Deep-set and steady, with eyelashes that many a woman had envied, they showed the man for what he was—a sportsman and a gentleman. And the combination of the two is an unbeatable production.
He paused as he got to the table, and glanced at the rows of letters. His servant, pretending to busy himself at the other end of the room, was watching him surreptitiously, and noted the grin which slowly spread over Drummond’s face as he picked up two or three and examined the envelopes.
“Who would have thought it, James?” he remarked at length. “Great Scot! I shall have to get a partner.”
With disapproval showing in every line of her face, Mrs. Denny entered the room, carrying the kidneys, and Drummond glanced at her with a smile.
“Good morning, Mrs.

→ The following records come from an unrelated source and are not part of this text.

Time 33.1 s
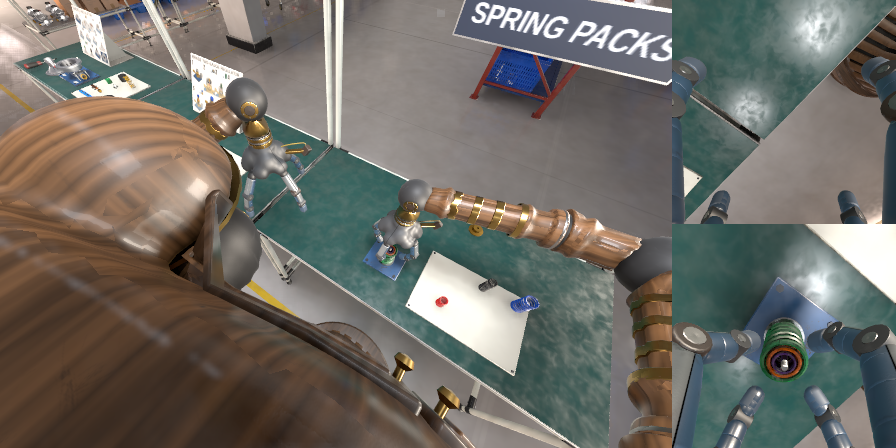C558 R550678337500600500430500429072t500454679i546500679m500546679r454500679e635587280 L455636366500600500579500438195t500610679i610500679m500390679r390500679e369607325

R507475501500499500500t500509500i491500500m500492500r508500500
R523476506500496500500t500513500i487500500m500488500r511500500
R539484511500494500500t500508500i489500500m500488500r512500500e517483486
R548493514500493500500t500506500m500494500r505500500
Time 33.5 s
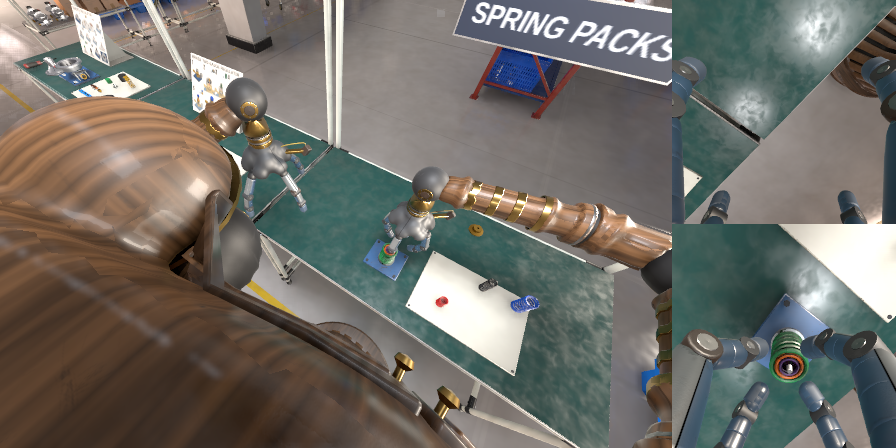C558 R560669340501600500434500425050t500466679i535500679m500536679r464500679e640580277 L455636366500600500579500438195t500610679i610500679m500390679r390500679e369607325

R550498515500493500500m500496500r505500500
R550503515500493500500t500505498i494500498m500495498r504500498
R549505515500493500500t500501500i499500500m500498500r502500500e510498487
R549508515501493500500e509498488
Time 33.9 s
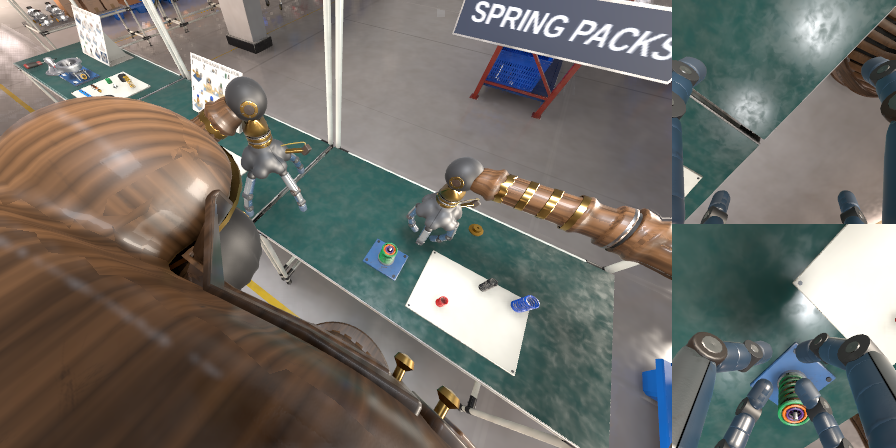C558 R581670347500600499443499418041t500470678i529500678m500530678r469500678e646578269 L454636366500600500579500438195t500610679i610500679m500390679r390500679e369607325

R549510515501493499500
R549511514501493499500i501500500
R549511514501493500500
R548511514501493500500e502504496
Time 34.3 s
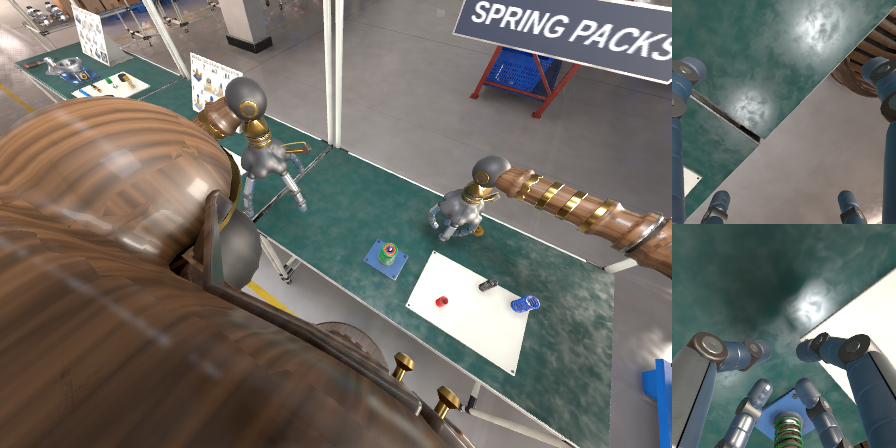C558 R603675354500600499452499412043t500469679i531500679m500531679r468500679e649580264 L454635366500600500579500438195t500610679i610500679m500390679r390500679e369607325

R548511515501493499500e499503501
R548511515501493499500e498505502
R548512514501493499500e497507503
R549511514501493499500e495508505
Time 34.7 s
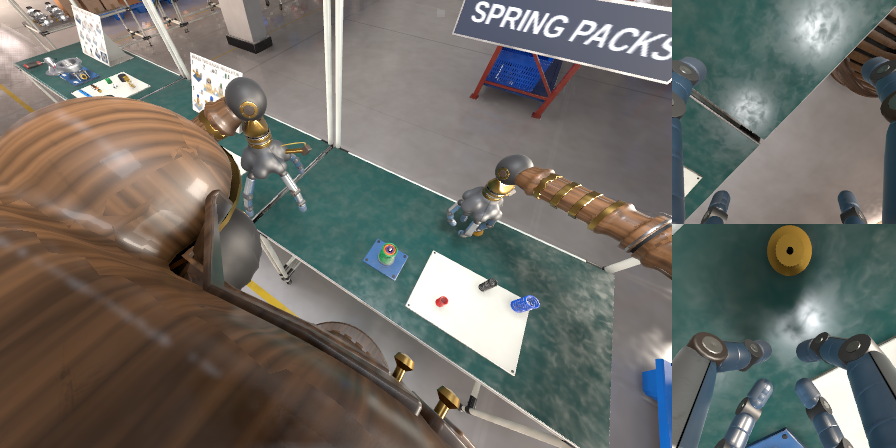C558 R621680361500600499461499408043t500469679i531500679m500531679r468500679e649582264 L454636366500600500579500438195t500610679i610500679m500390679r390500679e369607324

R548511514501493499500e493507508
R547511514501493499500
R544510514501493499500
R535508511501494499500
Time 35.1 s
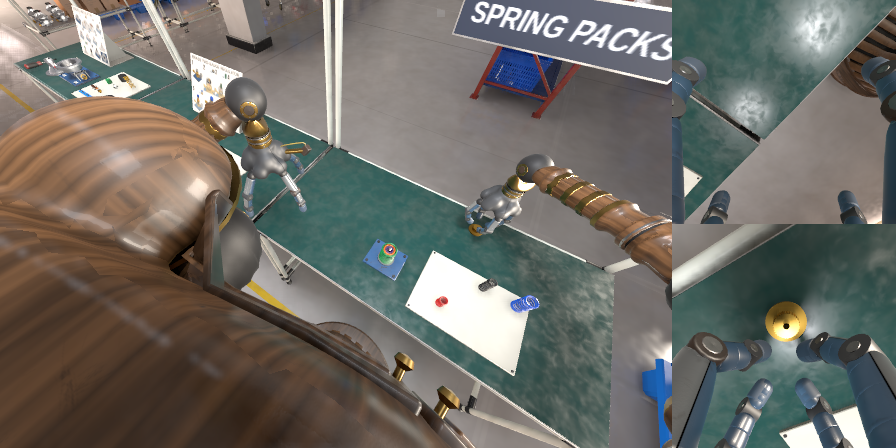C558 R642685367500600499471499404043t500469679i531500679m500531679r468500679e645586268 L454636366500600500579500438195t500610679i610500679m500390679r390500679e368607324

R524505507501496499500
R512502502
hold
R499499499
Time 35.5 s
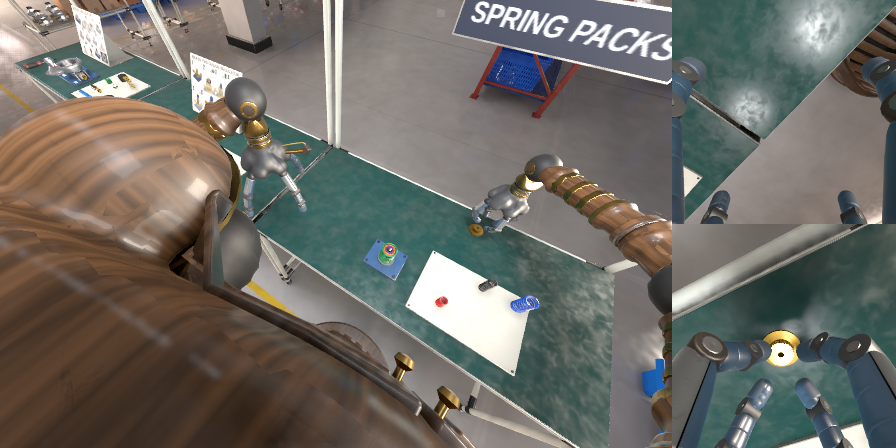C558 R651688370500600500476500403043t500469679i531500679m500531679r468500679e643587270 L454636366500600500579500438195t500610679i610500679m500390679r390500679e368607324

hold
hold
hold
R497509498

Denny,” he said. “Wherefore this worried look on your face? Has that reprobate James been misbehaving himself?”
The worthy woman snorted. “He has not, sir—not yet, leastwise. And if so be that he does”—her eyes travelled up and down the back of the hapless Denny, who was quite unnecessarily pulling books off shelves and putting them back again—“if so be that he does,” she continued grimly, “him and me will have words—as I’ve told him already this morning.” She stalked from the room, after staring pointedly at the letters in Drummond’s hand, and the two men looked at one another.

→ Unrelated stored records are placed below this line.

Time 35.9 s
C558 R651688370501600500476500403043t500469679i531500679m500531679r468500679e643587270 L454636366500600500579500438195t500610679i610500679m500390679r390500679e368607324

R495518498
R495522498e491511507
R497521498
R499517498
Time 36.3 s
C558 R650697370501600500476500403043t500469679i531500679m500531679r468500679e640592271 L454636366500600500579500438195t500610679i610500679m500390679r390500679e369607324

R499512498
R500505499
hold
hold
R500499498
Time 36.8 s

“It’s that there reference to crime, sir, that’s torn it,” said Denny in a hoarse whisper.
“Thinks I’m going to lead you astray, does she, James?”
Hugh helped himself to bacon. “My dear fellow, she can think what she likes so long as she continues to grill bacon like this. Your wife is a treasure, James—a pearl amongst women; and you can tell her so with my love.” He was opening the first envelope, and suddenly he looked up with a twinkle in his eyes. “Just to set her mind at rest,” he remarked gravely, “you might tell her that, as far as I can see at present, I shall only undertake murder in exceptional cases.”
He propped the letter up against the toast-rack and commenced his breakfast. “Don’t go, James.” With a slight frown he was studying the typewritten sheet. “I’m certain to want your advice before long. Though not over this one. … It does not appeal to me—not at all. To assist Messrs. Jones & Jones, whose business is to advance money on note of hand alone, to obtain fresh clients, is a form of amusement which leaves me cold. The waste-paper basket, please, James. Tear the effusion up and we will pass on to the next.”
He looked at the mauve envelope doubtfully, and examined the postmark. “Where is Pudlington, James? and one might almost ask—why is Pudlington? No town has any right to such an offensive name.” He glanced through the letter and shook his head. “Tush! tush! And the wife of the bank manager too—the bank manager of Pudlington, James! Can you conceive of anything so dreadful? But I’m afraid Mrs. Bank Manager is a puss—a distinct puss. It’s when they get on the soul-mate stunt that the furniture begins to fly.”
Drummond tore up the letter and dropped the pieces into the basket beside him. Then he turned to his servant and handed him the remainder of the envelopes.
“Go through them, James, while I assault the kidneys, and pick two or three out for me. I see that you will have to become my secretary. No man could tackle that little bunch alone.”
“Do you want me to open them, sir?” asked Denny doubtfully.